Employment LawScene Alert: U.S. Supreme Court Affirms Time Spent Changing Clothes Not Compensable Work Time

On October 14, 2013, the Employment LawScene™ brought you an article explaining that the Supreme Court would hear oral arguments in Sandifer v. U.S. Steel Corp., a case out of the Seventh Circuit, to resolve disagreement among other circuit courts as to what constitutes “changing clothes” within the meaning of the Fair Labor Standards Act (“FLSA”) for purposes of determining whether time spent “changing clothes” at the beginning and end of each workday is compensable work time.

The Sandifer case specifically focused on Section 203(o) of the FLSA, which allows employers and unions to collectively bargain over whether employees must be paid for time spent “changing clothes” at the beginning and end of each workday. The Seventh Circuit held that time spent putting on certain articles of protective gear fell within the definition of “changing clothes” under the FLSA and, accordingly, was not work time that employees had to be paid for pursuant to the parties’ collective bargaining agreement.

On January 27, 2014, the U.S. Supreme Court unanimously affirmed the Seventh Circuit’s holding that the time employees spent “donning” and “doffing” protective gear was not compensable under the FLSA when, “on the whole”, the vast majority of the time was spent “changing clothes” and the employer and employees agreed that time was non-compensable under a collective bargaining agreement.

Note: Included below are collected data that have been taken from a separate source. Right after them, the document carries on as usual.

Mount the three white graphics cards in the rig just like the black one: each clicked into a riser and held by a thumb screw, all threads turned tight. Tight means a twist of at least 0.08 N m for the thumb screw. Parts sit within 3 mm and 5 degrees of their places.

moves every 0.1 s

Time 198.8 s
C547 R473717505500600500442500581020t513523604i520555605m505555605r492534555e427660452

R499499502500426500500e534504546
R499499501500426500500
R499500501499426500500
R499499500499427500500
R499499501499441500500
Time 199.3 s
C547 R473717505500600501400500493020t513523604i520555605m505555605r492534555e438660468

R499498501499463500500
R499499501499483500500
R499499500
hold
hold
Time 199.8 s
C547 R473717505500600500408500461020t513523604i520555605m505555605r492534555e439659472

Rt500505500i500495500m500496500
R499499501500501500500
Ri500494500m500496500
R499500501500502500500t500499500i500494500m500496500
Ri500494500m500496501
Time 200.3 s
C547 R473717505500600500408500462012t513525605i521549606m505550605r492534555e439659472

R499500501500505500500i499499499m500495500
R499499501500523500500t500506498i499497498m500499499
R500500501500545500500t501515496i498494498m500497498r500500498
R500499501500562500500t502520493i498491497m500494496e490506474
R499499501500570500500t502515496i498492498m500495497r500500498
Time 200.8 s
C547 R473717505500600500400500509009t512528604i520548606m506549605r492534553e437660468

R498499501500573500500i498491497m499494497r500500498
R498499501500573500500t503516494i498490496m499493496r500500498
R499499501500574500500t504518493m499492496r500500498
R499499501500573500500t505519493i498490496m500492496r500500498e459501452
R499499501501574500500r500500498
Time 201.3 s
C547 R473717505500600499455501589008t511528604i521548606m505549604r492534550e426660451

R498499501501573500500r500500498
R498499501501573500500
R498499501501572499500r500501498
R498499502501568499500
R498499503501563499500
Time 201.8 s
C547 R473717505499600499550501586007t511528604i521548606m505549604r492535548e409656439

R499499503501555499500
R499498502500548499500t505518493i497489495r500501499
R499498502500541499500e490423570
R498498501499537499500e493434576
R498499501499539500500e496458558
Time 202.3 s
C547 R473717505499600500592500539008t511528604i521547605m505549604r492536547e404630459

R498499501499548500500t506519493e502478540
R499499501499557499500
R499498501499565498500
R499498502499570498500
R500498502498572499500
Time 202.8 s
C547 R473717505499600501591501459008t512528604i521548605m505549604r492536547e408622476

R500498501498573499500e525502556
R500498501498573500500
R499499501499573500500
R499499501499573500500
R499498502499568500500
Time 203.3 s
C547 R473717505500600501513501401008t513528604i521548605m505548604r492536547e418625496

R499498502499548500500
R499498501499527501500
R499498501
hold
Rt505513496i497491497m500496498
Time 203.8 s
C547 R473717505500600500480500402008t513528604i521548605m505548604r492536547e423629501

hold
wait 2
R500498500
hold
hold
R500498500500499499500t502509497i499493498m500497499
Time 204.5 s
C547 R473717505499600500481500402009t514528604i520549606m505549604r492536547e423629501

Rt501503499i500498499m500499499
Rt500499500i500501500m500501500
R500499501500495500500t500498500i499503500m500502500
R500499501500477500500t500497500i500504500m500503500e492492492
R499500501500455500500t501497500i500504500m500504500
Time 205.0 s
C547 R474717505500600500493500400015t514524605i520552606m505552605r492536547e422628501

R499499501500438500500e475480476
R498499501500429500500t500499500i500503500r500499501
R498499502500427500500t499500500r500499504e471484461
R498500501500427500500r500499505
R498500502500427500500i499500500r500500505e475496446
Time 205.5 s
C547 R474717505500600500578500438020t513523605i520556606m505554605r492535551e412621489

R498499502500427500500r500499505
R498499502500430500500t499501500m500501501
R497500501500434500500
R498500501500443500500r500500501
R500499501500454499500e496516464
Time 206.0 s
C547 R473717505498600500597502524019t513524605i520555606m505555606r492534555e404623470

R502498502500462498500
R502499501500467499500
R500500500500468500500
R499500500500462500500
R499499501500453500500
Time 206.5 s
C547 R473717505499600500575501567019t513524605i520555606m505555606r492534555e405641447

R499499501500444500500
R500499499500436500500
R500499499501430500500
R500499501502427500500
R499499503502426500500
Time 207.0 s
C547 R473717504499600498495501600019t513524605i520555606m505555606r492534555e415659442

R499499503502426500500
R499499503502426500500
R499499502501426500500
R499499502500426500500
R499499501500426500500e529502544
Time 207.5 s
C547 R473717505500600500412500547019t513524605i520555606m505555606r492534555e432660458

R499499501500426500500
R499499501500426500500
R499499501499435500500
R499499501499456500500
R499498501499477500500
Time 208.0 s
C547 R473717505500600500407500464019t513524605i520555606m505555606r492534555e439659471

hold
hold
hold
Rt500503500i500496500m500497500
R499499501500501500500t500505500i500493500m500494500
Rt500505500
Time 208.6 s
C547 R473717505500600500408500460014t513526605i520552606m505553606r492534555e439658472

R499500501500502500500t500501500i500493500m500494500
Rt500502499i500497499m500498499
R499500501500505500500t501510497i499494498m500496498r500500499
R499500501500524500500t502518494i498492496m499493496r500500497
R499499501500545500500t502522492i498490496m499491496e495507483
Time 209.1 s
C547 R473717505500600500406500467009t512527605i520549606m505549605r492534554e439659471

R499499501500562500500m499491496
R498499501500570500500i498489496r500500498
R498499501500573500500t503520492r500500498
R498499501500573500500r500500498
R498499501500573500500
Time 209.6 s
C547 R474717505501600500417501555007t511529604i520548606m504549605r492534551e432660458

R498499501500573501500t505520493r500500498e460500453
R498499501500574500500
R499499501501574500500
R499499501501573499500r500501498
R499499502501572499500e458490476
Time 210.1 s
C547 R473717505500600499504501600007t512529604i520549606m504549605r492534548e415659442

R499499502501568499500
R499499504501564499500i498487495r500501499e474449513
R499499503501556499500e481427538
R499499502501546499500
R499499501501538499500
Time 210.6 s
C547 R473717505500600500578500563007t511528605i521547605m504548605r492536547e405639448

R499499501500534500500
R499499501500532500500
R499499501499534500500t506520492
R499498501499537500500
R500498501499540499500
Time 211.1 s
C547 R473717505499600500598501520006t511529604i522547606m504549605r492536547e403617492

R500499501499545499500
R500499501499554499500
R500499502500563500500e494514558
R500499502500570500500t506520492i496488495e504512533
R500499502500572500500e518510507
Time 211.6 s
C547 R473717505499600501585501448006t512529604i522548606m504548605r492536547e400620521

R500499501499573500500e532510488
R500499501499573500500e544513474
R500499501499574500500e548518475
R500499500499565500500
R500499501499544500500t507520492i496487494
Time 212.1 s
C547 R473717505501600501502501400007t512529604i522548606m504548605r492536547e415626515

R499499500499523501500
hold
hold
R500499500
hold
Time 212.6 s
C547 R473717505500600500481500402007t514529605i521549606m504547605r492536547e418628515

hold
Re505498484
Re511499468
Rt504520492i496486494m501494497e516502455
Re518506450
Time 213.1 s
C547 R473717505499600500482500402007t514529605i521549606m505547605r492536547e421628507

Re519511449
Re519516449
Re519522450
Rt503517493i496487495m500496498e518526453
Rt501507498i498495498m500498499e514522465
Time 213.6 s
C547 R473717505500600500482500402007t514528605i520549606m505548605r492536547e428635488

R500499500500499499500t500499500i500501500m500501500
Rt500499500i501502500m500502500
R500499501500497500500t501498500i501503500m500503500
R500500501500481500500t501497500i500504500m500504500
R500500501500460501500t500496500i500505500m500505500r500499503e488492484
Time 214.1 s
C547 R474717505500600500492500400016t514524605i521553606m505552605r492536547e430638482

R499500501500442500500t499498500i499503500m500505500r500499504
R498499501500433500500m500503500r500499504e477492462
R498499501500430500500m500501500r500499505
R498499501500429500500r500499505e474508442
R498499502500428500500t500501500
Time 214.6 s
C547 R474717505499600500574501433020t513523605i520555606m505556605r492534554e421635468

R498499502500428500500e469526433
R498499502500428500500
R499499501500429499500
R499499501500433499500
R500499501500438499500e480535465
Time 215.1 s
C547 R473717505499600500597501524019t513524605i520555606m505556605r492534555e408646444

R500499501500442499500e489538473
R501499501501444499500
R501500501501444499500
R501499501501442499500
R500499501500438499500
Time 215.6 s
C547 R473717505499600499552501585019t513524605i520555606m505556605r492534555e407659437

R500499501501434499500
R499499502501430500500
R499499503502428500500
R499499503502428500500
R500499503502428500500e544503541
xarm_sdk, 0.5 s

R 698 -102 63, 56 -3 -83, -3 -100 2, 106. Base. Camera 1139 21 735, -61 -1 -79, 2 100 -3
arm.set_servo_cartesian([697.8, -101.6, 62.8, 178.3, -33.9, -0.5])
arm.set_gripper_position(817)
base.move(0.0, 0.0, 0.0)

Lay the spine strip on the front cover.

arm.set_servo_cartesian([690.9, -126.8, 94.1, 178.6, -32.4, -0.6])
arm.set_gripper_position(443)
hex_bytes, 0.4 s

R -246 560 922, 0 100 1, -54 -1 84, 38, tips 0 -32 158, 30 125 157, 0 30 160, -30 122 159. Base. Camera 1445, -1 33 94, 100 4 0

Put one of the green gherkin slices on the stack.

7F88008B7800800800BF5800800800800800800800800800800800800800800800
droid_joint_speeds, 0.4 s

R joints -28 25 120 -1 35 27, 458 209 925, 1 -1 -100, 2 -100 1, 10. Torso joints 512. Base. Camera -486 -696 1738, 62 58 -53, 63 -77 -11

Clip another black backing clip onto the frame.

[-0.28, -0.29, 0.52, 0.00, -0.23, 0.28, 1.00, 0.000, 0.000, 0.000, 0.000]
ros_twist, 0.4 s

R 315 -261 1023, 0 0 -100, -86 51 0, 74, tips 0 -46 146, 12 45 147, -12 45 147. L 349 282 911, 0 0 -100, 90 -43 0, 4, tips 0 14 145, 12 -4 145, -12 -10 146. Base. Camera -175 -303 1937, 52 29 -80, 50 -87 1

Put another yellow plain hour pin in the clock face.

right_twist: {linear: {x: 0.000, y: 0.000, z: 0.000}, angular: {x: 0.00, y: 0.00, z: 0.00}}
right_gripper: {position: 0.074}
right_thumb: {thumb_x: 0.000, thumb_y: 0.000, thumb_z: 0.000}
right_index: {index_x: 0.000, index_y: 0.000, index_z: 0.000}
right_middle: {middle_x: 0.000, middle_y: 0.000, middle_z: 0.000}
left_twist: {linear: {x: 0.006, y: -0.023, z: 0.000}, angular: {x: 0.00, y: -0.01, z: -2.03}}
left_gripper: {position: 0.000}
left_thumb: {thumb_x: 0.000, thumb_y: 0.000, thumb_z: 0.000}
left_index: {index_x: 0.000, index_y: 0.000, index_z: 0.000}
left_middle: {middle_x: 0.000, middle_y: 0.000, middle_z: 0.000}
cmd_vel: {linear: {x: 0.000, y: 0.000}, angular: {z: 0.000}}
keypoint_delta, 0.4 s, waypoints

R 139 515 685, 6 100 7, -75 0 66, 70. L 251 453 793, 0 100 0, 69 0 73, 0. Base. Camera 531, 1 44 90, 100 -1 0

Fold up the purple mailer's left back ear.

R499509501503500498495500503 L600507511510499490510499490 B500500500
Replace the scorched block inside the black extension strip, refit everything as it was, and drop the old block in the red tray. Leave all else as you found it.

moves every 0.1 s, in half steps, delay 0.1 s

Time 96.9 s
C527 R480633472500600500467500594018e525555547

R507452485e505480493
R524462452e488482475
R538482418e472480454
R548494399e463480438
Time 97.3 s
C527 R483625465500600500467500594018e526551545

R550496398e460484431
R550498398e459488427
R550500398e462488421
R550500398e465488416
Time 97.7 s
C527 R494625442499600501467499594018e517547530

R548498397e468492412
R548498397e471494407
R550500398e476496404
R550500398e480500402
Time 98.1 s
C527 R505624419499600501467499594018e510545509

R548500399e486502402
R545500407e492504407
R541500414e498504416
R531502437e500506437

The U.S. Supreme Court noted that employees in Sandifer v. U.S. Steel Corp. were required to don and doff twelve (12) items of protective gear, nine of which fell within the definition of “clothes” under the FLSA (flame-retardant jacket, pants, hood, hard hat, “snood,” “wristlets,” work gloves, leggings, and steel-toed boots) and, therefore, were not compensable. Although the Court did not consider the other three items—safety glasses, earplugs, and a respirator—to fall within its definition of “clothes,” it found that, “on the whole”, a vast majority of the time was spent donning and doffing the other items that did fall within the definition and, accordingly, the time was not compensable. The Court instructed that in determining whether time spent donning and doffing certain protective gear is compensable under the Act, other courts should examine the time period at issue “on the whole” and determine whether the vast majority of donning and doffing time involves clothing items or non-clothing items as defined by the Court. If a vast majority of the time is spent on items that are “clothes,” then the entire period should qualify as time spent “changing clothes” and should not constitute compensable work time under the FLSA pursuant to an applicable collective bargaining agreement.

The U.S. Supreme Court’s decision in Sandifer makes clear that unionized employees are not entitled to compensation for time spent donning and doffing protective gear under the FLSA where a vast majority of time is spent “changing clothes” and where a collective bargaining agreement excludes such time from working time.